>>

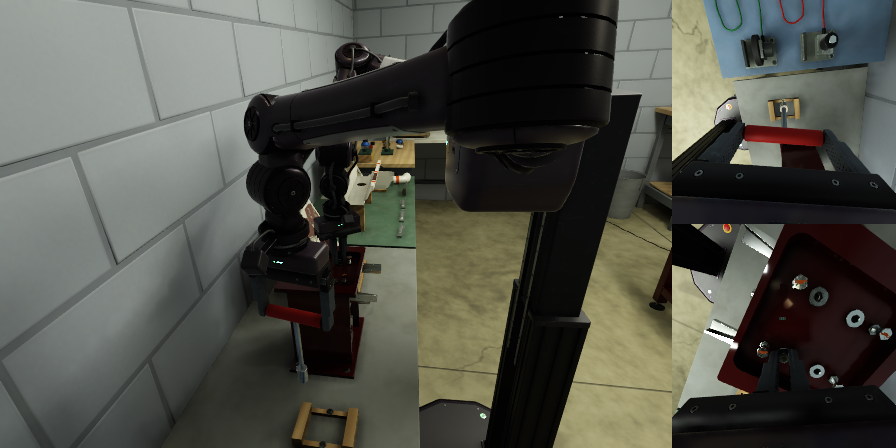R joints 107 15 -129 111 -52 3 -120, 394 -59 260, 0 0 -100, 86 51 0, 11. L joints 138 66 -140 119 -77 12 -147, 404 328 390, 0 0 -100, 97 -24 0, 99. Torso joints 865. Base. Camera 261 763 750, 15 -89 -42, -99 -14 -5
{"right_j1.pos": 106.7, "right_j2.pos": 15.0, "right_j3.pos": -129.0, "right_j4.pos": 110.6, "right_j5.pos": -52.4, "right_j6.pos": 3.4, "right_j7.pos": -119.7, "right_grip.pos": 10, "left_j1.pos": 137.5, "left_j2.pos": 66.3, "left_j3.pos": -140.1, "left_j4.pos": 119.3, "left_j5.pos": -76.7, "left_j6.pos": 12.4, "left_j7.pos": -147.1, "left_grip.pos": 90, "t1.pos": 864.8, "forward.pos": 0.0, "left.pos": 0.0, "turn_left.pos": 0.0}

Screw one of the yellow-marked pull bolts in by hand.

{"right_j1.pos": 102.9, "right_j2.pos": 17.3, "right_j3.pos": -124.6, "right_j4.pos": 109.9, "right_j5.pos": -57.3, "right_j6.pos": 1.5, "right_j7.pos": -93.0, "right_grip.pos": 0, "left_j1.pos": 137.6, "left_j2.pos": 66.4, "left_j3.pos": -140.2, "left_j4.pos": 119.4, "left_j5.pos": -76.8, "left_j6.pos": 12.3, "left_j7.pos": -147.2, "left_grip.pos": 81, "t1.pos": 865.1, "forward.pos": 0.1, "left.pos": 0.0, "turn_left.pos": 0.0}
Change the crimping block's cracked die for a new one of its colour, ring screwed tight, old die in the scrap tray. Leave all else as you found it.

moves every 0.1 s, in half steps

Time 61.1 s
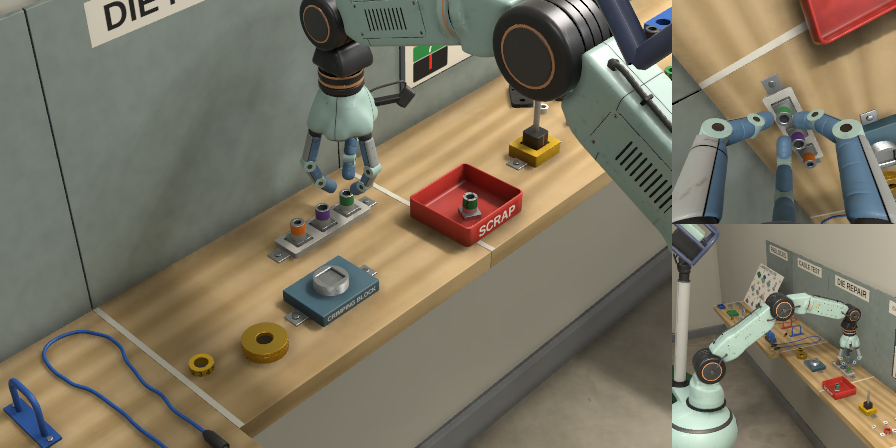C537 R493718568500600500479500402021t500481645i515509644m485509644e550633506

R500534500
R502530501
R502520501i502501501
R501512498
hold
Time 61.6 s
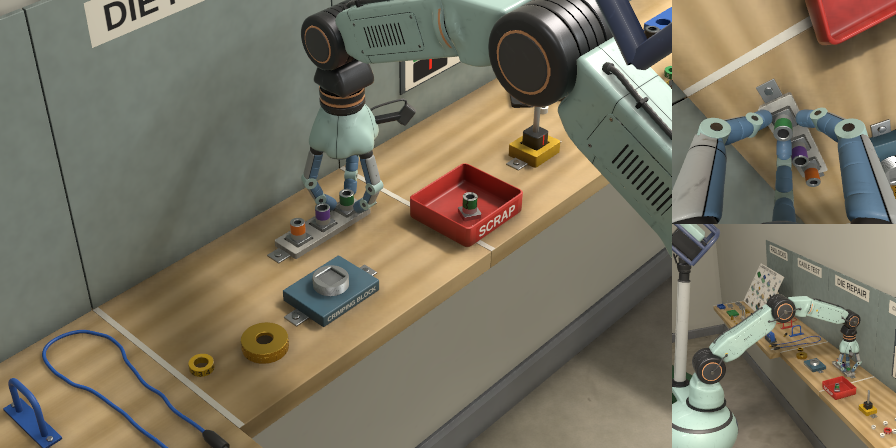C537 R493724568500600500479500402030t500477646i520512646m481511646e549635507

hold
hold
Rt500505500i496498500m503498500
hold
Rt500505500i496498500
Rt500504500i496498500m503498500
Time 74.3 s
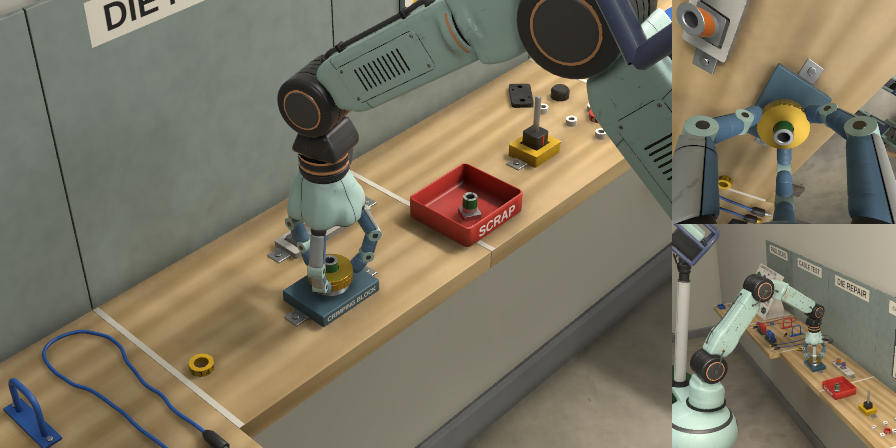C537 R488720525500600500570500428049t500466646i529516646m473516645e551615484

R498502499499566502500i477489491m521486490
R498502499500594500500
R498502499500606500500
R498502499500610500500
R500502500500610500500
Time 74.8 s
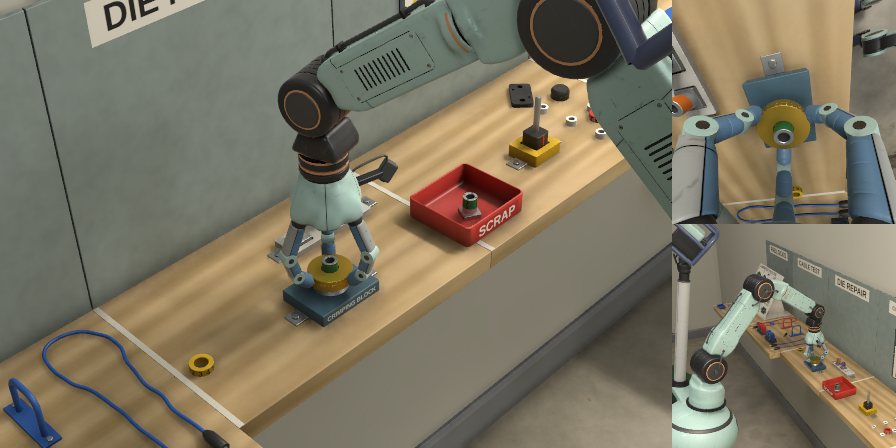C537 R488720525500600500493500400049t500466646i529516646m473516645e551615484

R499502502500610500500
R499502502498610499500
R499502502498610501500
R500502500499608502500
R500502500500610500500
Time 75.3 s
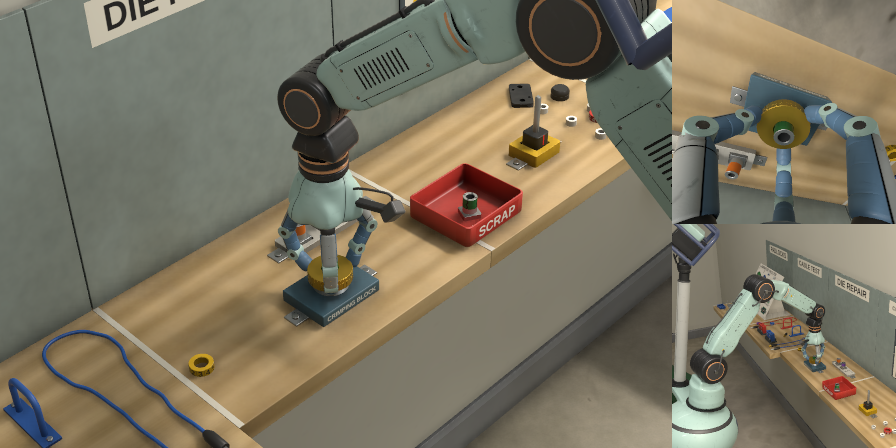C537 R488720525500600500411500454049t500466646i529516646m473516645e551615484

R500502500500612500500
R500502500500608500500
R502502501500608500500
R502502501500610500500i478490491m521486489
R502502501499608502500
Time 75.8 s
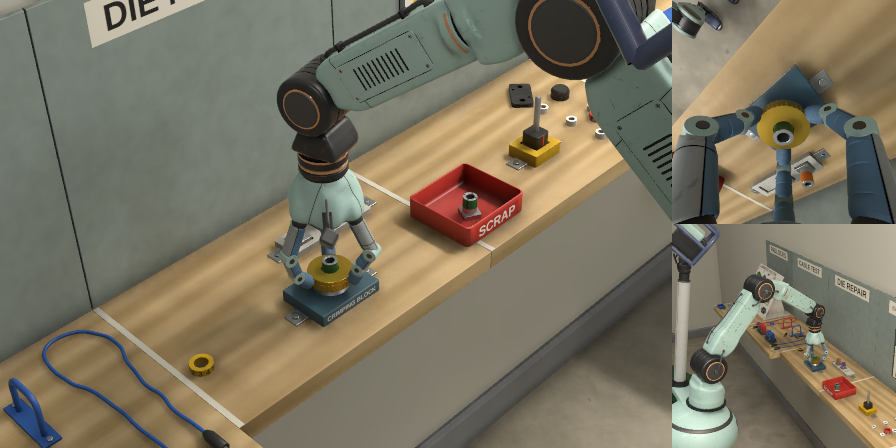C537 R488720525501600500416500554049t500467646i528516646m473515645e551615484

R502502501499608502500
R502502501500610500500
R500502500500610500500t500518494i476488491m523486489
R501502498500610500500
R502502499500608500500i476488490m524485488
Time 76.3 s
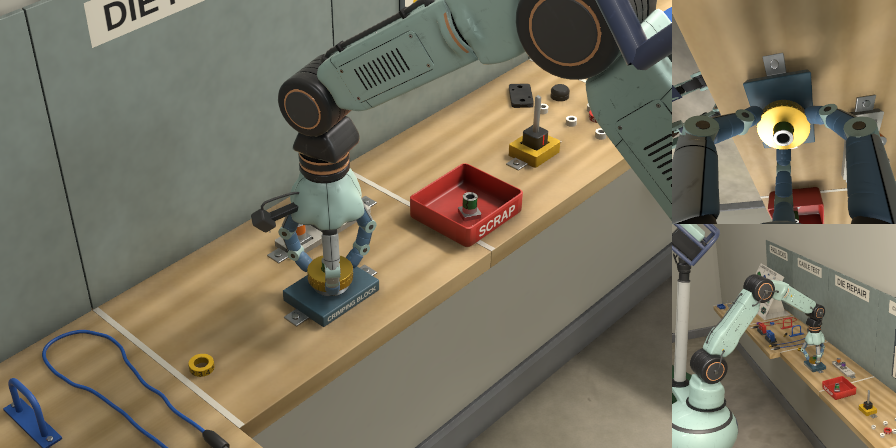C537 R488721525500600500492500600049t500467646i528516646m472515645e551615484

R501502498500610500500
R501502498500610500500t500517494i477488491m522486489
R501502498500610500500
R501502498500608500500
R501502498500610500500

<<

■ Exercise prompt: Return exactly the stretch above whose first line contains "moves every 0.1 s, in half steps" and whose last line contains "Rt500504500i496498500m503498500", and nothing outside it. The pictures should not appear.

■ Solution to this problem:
moves every 0.1 s, in half steps

Time 61.1 s
C537 R493718568500600500479500402021t500481645i515509644m485509644e550633506

R500534500
R502530501
R502520501i502501501
R501512498
hold
Time 61.6 s
C537 R493724568500600500479500402030t500477646i520512646m481511646e549635507

hold
hold
Rt500505500i496498500m503498500
hold
Rt500505500i496498500
Rt500504500i496498500m503498500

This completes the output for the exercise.